Michael A. Robert, Ph.D.
   Assistant Professor
   Department Mathematics
   Virginia Tech

  My research is focused on utilizing mathematical models to develop a better understanding of the various processes underlying infectious disease dynamics. My work to date has been more narrowly focused on mosquito-borne diseases such as dengue, chikungunya, and Zika. Each of these three diseases are vectored primarily by Aedes aegypti mosquitoes. Dengue has been established throughout Southeast Asia, Africa, and the Americas for decades; chikungunya and Zika have only recently experienced global spread with the first reports of the two viruses in the Western Hemisphere occurring in 2013 and 2015, respectively. Emergence and spread of these viruses is driven by expansion of the vector distribution, urbanization, and increases in global travel. All three viruses are often imported into populations that are currently nave to the diseases but could potentially sustain local transmission. There are no prophylactic treatments or vaccines for chikungunya or Zika, and currently licensed vaccines for dengue have incomplete efficacy at protecting against the multiple strains of the virus. Control of the viruses relies upon control of the vectors, although effective, sustainable vector control programs are rare, so novel control alternatives are being investigated.

My work covers various facets of the dynamics of vector-borne disease spread and control. Below, I describe some projects in more detail. Articles for published work can be found on the Publications page.

Understanding Emergence and Spread of Vector-Borne Disease in Nave Populations

Mathematical models are valuable tools for understanding the factors that contribute to the introduction and emergence of a disease in populations that have rarely or never been affected by the disease. Often, data is not available to parameterize models until after a disease has begun to spread in a population. I am interested in developing a model framework to study the potential for emergence and spread of disease in nave populations by utilizing what data is available. By doing so, we can better understand some factors that potentially lead to successful emergence and pinpoint gaps in the data that need to be addressed in order to develop a better understanding of the potential for emergence and outbreaks.

Understanding the Influence of Environmental Factors on Disease Emergence and Spread

Transmission and spread of viruses such as dengue, chikungunya, and Zika depend upon interactions among humans, mosquitoes, the virus, and the environment. In particular, the rate of mosquito development and the mosquito lifespan fluctuate with changes in temperature. Temperature also impacts the extrinsic incubation period (EIP) of the virus within the mosquito host. However, the optimal temperature for EIP and the optimal temperature for mosquito development and survival are not necessarily the same.
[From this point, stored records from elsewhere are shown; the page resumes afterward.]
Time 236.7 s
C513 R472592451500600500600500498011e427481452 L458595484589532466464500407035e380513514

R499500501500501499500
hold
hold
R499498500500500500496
I am interested in developing models to investigate the influence of both inter-annual and diurnal temperature fluctuations on the transmission of viruses and the ability of introductions of dengue to lead to outbreaks. Such modeling exercises can be used to inform experiments to better quantify the relationship between temperature and characteristics of the virus and mosquito life history. This, in turn, can help parameterize models for studying the spread of viruses.

Optimizing Integrated Strategies to Control Vector-Borne Diseases

As novel approaches for controlling vector-borne diseases are being developed, it is important to understand how these approaches can be integrated with traditional methods to most efficiently reduce disease incidence. I am interested in utilizing the tools of optimal control theory to study and develop integrated pest management strategies for controlling vector-borne diseases.

Using Mathematical Models as Aids in Experimental Design

Statistical models are often used to guide experiments and assess experimental outcomes. While mathematical models are also used quite frequently to assess experimental outcomes (e.g. parameter estimation), it is less appreciated that these models can play a role in the design of experiments. I am interested in using models as tools for guiding the development of experiments, exploring the full potential of experimental designs, and identifying any limitations of experimental designs.

Assessing GPM Control Strategies

A number of novel methods for controlling disease vectors have been proposed in recent years. Among them are methods that fall under a broader category of pest control known as Genetic Pest Management (GPM). GPM strategies aim to release insects that have genetic material that alters either their ability to produce viable offspring (population suppression) or ability to transmit disease (population replacement). These strategies must be evaluated thoroughly before releases can occur in native populations. I am interested in using mathematical models to help to determine release strategies that will result in the desired outcome (population suppression or population replacement) as well as predict the effects of any potential shortcomings of the strategies.

Assessing control strategies involving the release of Wolbachia-infected mosquitoes

Another novel approach to reducing dengue transmission is the release of Ae. aegypti infected with the bacterium Wolbachia. Research has shown that Wolbachia infection shortens the adult life of mosquitoes and reduces their ability to transmit the dengue virus. Releases of Wolbachia-infected mosquitoes could result in a population of mosquitoes unable to transmit dengue, which would in turn result in decreased incidence of the disease. Models of Wolbachia often predict that successful invasion will result if the infection is introduced above some frequency in the native population. In practice, however, successful invasion could be limited by spatial heterogeneity, movement of mosquitoes, and stochastic effects, among other things. I am interested in using models to assess the role that these and other effects could have on the ability of Wolbachia infection to successfully invade.